How to File a HomeOwners Insurance Claim

Homeowners insurance is there to protect you in the event of damage or loss to your home. Still, most homeowners hope they’ll never have to file a claim and may be unsure of what steps to take should such an action be necessary. It’s a good idea to check with your insurance company about their procedures before it becomes necessary to file a claim, so that during a time of crisis the stress of worrying about your home won’t cause you to miss an important step in the claims process.

In the event of damage to your home or property, contact your insurance company immediately. Ask plenty of questions to ensure that you are covering all your bases. Most companies have a time frame within which you’ll need to make them aware of the damage in order for your claim to be considered legitimate. Even if you don’t think the extent of the damage exceeds your deductible, you should still contact the insurance company since additional damage or loss may be discovered at a later time. If the damage is limited and you’re concerned that your premium may go up if you file a claim, you may want to consider having an independent home inspector assess the damage for you.

Structural damage to your home may require immediate action on your part to prevent further damage due to exposure to outside elements. Take steps right away to protect exposed parts of your home and prepare a list of damaged possessions in order to be sufficiently reimbursed by the insurance company. Save receipts for anything you spend on preventing further damage, since your insurance company should cover these expenses for you. If you are unable to live in your home due to the damage incurred, save all receipts for living expenses such as hotel and restaurant bills as well.

Cases of theft should be immediately reported to the police. This will help substantiate your claim with the insurance company as well as assist the police in their investigation. Ideally, you should prepare a home inventory before any theft takes place so that you will have an adequate record of the items in your home. It’s easy to overlook smaller items if the theft has been extensive and you are relying solely on memory. One option for your home inventory is to make a video recording of each room in your home and talk through each item you want to include on your list. Then store the recording in a safe place such as a bank safe deposit box.

As soon as your claim has been reported your homeowners insurance company should send you copies of claims forms to fill out. Be sure to ask any questions you need to in order to fill out the forms properly.

There are some instances when it is best not to file a claim with your insurance company. Multiple claims within a short time period can cause your premiums to go up, so you’ll want to evaluate whether the extent of the damage or loss warrants reimbursement from your provider. If an independent assessor has indicated that the cost of repairs will not exceed your deductible, you can forego filing a claim for the incident. Damage due to negligence on your part should also not be filed as a claim to your insurance company. For instance, if you fail to treat your home for termites and later discover that they have caused extensive damage, your claim would be denied. Acts of nature, however, are considered unavoidable and will be covered, usually without an increase in your premium.

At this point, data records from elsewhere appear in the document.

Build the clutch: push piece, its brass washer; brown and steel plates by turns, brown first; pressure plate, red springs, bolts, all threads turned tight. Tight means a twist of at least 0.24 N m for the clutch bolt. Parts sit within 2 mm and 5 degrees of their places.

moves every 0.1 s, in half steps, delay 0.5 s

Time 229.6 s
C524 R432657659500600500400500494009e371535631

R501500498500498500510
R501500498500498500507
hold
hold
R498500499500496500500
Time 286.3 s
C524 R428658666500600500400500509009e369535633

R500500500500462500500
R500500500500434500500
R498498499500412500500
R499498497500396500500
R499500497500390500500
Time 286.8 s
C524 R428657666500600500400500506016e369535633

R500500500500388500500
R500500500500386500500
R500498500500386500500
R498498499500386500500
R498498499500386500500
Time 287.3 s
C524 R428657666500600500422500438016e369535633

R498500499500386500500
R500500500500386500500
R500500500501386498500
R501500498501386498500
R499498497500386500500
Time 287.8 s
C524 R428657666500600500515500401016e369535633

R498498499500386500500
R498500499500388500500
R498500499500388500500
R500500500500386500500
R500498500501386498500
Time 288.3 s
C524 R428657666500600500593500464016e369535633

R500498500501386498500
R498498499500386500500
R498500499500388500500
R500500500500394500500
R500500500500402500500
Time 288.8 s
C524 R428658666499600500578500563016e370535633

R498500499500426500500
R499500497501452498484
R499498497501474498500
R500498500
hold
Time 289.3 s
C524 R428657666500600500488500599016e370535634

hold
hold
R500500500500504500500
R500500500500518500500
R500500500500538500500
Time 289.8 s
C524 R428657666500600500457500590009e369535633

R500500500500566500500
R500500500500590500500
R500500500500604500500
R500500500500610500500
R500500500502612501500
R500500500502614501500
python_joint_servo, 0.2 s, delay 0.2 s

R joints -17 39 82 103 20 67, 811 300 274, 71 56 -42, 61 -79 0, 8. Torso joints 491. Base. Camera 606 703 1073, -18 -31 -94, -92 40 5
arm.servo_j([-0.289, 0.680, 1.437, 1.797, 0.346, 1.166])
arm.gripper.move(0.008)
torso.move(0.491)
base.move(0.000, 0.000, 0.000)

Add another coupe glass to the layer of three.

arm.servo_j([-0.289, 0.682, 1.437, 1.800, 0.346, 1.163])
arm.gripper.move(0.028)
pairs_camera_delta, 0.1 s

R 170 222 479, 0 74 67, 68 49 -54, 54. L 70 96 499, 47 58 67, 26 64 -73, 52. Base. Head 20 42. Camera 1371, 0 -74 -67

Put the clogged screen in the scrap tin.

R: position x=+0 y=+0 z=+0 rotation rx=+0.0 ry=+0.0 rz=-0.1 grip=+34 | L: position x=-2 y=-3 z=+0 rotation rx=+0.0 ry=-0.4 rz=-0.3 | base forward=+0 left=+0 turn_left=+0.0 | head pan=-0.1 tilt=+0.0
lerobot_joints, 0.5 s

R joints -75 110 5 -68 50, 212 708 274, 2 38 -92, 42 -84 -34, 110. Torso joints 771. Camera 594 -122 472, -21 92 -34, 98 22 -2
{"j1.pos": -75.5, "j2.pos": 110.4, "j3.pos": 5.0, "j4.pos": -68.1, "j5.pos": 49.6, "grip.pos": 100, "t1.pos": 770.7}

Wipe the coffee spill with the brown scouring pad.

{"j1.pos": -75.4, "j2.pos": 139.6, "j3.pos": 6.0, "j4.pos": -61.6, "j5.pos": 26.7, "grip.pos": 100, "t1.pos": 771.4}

Common sense is key when considering whether or not to file a claim with your homeowners insurance company for damage or loss. Most companies are more than willing to work with you in the event of a legitimate claim, but you could hurt yourself in the long run by filing multiple claims for petty losses. When in doubt, take a step back from the situation, get an independent opinion, and then evaluate whether the claim you are considering is worth the possibility of increased premiums should a more extensive loss need to be reported at a later time.